The findings demonstrate that specific cognitive performance measures—particularly visual stimulus processing times in campimetry and motor reaction times in reversed letter detection—track aging and can serve as features in cognitive clocks. Nonlinear models capture age-related heterogeneity and non-monotonic patterns better than linear approaches. Importantly, cognitive clocks built from task-derived quantifiers predict epigenetic and phenotypic ages, with strongest accuracy for DNAmAge and DNAmAgeHannum, suggesting that cognitive performance bears a closer relation to molecular aging signatures than to chronological age alone.

Medium correlations between cognitive and biological age accelerations indicate that individuals who deviate from expected biological age also tend to deviate in cognitive age in the same direction, supporting a shared underlying biology. Clustering results further reveal distinct behavioral strategies and performance phenotypes tied to cognitive age acceleration, reinforcing the concept that individual differences in cognitive aging are meaningful and measurable.

These results support the utility of cognitive clocks as complementary tools to molecular clocks, potentially enabling earlier detection of accelerated cognitive aging and informing interventions. The alignment with epigenetic age acceleration suggests that neurobiological processes indexed by DNA methylation are reflected in cognitive speed and perceptual processing changes with age.

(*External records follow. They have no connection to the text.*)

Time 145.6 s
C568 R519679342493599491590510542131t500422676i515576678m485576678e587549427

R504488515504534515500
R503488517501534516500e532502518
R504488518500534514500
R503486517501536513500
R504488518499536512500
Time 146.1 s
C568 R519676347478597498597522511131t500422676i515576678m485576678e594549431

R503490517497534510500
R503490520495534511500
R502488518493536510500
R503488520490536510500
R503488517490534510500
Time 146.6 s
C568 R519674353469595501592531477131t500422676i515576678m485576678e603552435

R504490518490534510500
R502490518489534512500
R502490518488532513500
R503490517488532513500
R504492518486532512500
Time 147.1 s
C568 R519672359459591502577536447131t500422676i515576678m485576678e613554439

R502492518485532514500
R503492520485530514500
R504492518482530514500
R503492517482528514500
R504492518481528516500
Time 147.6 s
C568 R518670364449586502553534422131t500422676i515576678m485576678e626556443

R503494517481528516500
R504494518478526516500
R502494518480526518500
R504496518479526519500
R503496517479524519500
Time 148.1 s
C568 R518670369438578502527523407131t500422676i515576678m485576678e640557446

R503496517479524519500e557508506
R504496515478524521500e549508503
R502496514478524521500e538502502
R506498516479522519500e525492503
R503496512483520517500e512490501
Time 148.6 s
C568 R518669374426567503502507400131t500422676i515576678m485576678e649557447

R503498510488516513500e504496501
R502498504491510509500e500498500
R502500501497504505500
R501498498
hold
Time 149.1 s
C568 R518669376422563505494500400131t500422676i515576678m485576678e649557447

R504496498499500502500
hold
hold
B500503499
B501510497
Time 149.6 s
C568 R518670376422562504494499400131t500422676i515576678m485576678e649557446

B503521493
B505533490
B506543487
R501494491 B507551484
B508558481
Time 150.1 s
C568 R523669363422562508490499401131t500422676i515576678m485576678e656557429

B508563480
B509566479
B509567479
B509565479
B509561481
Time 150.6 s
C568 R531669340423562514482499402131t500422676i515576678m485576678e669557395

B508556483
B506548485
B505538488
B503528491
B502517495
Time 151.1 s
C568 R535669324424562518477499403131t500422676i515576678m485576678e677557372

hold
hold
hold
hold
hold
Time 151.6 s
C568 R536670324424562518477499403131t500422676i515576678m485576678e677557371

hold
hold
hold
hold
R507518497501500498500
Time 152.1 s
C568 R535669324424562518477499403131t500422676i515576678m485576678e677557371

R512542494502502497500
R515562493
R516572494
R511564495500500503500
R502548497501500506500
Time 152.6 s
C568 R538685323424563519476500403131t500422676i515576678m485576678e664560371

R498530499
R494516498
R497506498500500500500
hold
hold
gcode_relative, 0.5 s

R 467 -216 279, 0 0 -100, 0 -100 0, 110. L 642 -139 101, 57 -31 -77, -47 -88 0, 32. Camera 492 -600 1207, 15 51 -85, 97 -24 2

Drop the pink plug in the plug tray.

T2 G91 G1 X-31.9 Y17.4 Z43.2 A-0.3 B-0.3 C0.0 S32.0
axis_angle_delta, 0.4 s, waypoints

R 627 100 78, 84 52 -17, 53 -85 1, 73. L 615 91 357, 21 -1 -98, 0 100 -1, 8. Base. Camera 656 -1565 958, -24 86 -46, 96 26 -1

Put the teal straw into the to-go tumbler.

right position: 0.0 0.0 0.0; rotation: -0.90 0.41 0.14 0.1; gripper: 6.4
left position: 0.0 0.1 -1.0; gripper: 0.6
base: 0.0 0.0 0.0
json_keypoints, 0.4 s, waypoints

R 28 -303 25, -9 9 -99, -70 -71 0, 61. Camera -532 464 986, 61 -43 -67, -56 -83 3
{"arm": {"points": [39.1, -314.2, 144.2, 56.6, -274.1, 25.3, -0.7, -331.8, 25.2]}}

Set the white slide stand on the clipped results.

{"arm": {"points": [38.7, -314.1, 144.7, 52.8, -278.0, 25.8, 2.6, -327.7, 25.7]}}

This work introduces a machine learning–based Cognitive Clock derived from performance on three cognitive tasks, achieving MAE ≈ 8.62 years for chronological age and even better performance for predicting epigenetic ages (MAE ≈ 6.2–6.6 years for DNAmAge/Hannum/GrimAge). Cognitive age accelerations correlate with phenotypic and epigenetic age accelerations, linking cognitive performance to biological aging.

Main contributions: (1) identification of age-sensitive cognitive quantifiers; (2) development and validation of nonlinear cognitive clock models; (3) demonstration that cognitive features predict epigenetic and phenotypic ages; and (4) discovery of cognitive performance clusters associated with accelerated or decelerated cognitive aging.

Future directions include expanding the set of cognitive and physiological parameters to improve accuracy and robustness, increasing and balancing sample sizes (including sex balance), validating across independent cohorts and tissues, integrating multi-omics and lifestyle factors, and exploring longitudinal designs to track individual trajectories and intervention effects.

The study notes limitations: (1) the set of included cognitive and biological parameters is limited and could be expanded to improve model performance; (2) sample composition shows a prevalence of females over males, potentially affecting generalizability and masking sex-specific effects; (3) the subset with DNA methylation data is smaller than the full cohort, which may limit power for epigenetic analyses; and (4) high inter-individual variability in cognitive abilities reduces robustness of linear models and may necessitate larger, longitudinal datasets for stable estimates.